Más de una decena de poemarios y un amplio número de reconocimientos y galardones avalan la trayectoria literaria de Enrique Barrero Rodríguez (1969).
Ahora, tras un largo silencio, ve la luz “Sonetos de Pasión (Colección Ángaro. Sevilla, 2024), un volumen que reúne veintiséis poemas “en los que el autor nos va desgranando distintos momentos y emotivas vivencias relacionadas con Jesús de la Pasión, la Virgen de la Merced y su hermandad”, tal y como anota en su prólogo Miguel Cruz Giráldez. Quien añade, además, que lo que cabe en estas páginas viene envuelto por una “profundidad religiosa -a veces con ecos de plegaria- y altura poética de alto vuelo lírico”.

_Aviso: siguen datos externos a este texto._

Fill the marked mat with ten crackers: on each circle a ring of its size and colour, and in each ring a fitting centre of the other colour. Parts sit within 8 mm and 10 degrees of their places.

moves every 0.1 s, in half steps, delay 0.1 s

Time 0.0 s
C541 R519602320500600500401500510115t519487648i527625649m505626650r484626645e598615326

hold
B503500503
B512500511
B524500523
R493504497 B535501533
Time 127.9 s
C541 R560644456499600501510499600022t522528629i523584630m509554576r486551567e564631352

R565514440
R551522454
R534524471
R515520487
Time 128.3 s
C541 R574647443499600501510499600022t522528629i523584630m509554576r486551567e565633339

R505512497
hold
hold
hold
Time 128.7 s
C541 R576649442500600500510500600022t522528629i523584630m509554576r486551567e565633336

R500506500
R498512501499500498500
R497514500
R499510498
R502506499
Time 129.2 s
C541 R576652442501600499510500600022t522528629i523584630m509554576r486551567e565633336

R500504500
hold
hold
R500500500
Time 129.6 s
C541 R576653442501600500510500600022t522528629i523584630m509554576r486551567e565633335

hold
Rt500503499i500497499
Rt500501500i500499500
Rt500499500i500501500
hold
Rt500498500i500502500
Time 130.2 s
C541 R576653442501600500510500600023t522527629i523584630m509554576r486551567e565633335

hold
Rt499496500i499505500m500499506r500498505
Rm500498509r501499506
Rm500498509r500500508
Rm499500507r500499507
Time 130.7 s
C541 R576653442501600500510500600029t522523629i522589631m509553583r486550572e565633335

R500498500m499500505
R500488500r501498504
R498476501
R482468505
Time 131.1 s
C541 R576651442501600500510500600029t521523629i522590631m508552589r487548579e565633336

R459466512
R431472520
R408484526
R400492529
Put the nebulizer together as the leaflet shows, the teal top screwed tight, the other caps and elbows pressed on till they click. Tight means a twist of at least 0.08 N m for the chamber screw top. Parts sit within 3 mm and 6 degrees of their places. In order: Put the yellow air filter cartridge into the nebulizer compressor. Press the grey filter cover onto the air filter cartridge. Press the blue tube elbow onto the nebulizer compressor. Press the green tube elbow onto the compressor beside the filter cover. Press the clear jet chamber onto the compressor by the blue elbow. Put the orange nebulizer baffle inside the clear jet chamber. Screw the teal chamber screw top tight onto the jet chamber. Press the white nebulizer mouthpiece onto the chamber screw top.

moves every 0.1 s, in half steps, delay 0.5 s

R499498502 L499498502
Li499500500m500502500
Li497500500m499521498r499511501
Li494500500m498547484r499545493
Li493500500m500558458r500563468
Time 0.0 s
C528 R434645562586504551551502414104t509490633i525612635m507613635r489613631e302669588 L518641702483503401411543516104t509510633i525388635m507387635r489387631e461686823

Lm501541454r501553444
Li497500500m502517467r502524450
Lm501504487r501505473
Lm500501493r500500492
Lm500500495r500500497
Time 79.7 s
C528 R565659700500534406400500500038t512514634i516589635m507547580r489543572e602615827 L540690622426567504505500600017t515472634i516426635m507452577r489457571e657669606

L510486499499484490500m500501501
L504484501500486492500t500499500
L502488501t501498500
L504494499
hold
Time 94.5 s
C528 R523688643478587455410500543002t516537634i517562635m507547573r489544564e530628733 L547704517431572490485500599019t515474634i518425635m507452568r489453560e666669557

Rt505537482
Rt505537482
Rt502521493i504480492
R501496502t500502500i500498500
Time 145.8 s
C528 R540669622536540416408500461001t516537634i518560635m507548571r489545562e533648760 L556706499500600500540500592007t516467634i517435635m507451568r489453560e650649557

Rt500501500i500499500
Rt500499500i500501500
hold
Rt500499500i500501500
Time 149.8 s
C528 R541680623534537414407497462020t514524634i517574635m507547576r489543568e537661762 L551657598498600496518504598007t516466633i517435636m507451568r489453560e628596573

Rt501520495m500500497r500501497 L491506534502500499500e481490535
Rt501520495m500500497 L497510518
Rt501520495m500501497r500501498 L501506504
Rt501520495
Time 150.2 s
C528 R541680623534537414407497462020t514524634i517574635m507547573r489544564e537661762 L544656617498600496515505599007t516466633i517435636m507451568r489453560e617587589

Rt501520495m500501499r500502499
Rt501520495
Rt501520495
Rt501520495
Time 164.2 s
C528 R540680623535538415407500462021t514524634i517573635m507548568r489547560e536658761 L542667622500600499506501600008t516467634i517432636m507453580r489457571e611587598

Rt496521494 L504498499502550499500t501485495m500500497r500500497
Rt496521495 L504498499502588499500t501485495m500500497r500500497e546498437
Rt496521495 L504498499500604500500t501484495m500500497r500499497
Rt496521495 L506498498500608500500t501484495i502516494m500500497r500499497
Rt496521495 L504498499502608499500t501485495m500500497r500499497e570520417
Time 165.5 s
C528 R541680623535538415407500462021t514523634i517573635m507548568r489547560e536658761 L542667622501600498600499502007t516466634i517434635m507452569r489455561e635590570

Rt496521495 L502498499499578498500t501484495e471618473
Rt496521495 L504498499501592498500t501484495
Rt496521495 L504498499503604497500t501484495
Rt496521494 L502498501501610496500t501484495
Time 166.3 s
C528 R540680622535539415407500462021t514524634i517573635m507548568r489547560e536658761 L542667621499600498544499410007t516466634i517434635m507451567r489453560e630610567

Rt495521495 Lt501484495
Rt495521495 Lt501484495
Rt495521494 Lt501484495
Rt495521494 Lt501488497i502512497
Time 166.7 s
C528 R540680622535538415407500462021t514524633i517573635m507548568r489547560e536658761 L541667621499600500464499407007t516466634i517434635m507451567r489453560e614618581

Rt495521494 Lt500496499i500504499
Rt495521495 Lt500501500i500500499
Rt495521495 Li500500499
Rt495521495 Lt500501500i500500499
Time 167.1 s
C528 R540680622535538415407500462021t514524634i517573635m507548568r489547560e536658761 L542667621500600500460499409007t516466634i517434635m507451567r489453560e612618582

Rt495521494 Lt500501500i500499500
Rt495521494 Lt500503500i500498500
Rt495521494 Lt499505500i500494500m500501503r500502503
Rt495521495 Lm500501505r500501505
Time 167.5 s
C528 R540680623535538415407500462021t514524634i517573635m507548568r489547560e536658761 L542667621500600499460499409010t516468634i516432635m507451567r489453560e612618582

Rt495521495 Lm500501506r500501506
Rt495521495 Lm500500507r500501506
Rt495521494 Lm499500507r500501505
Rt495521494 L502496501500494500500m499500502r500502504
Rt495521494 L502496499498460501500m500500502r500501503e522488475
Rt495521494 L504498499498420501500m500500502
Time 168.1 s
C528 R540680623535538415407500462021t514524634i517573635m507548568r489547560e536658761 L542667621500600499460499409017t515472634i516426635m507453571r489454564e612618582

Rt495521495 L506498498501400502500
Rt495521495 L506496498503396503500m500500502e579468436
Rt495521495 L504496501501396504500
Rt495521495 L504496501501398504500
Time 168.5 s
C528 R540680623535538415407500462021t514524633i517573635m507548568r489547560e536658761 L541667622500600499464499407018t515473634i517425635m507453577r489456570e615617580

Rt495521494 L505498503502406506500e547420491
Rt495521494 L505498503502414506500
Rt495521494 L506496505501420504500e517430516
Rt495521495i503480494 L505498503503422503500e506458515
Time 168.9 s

A lo largo de su obra, Enrique Barrero Rodríguez ha dejado muestras palpables de su devoción por una veta creativa de acentuado corte místico y espiritual. Cabe recordar la publicación de su anterior poemario, “La senda rescatada” (2016), premio
La Peñuela. San Juan de la Cruz, y en donde el vate hispalense llevaba de la mano al lector por las íntimas veredas en que crecían los bellos versos del Santo y visitabalos parajes por donde derramó su decir y sus enseñanzas: “Adónde te escondiste, que no alcanzo,/ ahora que van de nuevo mis sandalias/ disponiendo sus huellas/ sobre la albura exacta de la nieve/ a vislumbrar tu rostro ni tu mano/ en esta realidad que no comprende/ mi silente inocencia que regresa”.
En estos
Sonetos, su palabra se hace verbo encendido, apasionada ofrenda que se ciñe a su pulso, y que le sirve para reordenar su andadura en pos de un cálido cobijo: “Acudo por la luz y su reguero./ Subo una hermosa y vieja escalinata/ y en los nudos del alma se desata/ el latido más hondo y verdadero”.
El dominio de las tonalidades rítmicas se torna aquí acentuada virtud. Con un verso sabiamente acordado, liberador y solidario, Enrique Barrero Rodríguez marca un territorio donde no hay fronteras para la fe, donde no hay barreras para que el alma se acerque a ese cielo donde la mano del Señor va trazando su eterno consuelo.
Hay, también, en estos textos, ecos del ayer transidos por la verdad de la memoria, de la figura paterna -al que va dedicado el volumen “por los años felices en que fuimos nazarenos de la Pasión”- y que envuelve con su acordanza la dicha filial de la infancia: “Siempre padre tú y yo. Los dos unidos./ Tú, en la perfecta edad. Yo, adolescente./ Llegamos hasta un patio, y una fuente/ entona su murmullo, sus quejidos./ Por encima de todos los olvidos/ la escena se repite, tan fielmente/ que el tiempo la ha signado ya en mi frente/ como la sangre al pecho sus latidos”.
En suma, un poemario sólido en su bella arquitectura, de hondura plena, donde brilla lo sagrado y lo doliente, junto a la voz rendida a un Cristo cercano, perdurable, que reescribe con su luz la vívida existencia: “No quiero mejor sol, ni luna llena/ de plata y más hermoso reverbero/ que tu planta bendita y nazarena”.